Input data should be in contained in a numeric nx12 .mat file. Each row (n) should correspond to a single molecule signal. The columns should be ordered in the following way:

  • column 2/3/11 = x/y/z-position
  • column 4/5/12 = x/y/z-localization precision
  • column 9 = frame number

The remaining columns can be filled with zeros. If the data does not contain any localization precision and z-position (i.e. 2D data), these columns should be also filled with zeros.
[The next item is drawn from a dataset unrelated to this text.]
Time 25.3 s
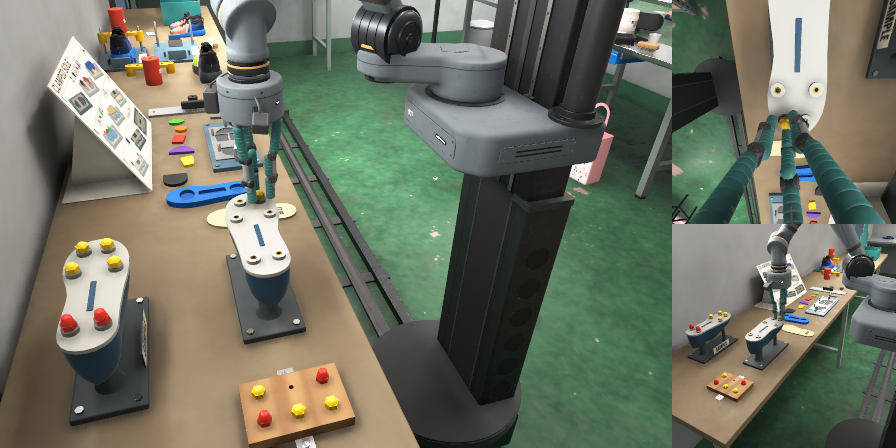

Contributing, Bug Reports and Feature Requests

You are encouraged to contribute to this project. Please use the issue tracker on GitHub to report bugs or to open feature requests.

License

LAND is licensed under the GNU GPL - see the LICENSE file for details. LAND includes multiWaitbar, which comes with a separate license.

Included Third-Party Software Packages

Cite As

If you are using this code in one of your publications, please cite this paper:

Neumann et al., "Nanoscale distribution of TLR4 on primary human macrophages stimulated with LPS and ATI", (2019).

Notes

DBSCAN is based on the paper: Ester at al., "A Density-Based Algorithm for Discovering Clusters in Large Spatial Databases with Noise", (1996).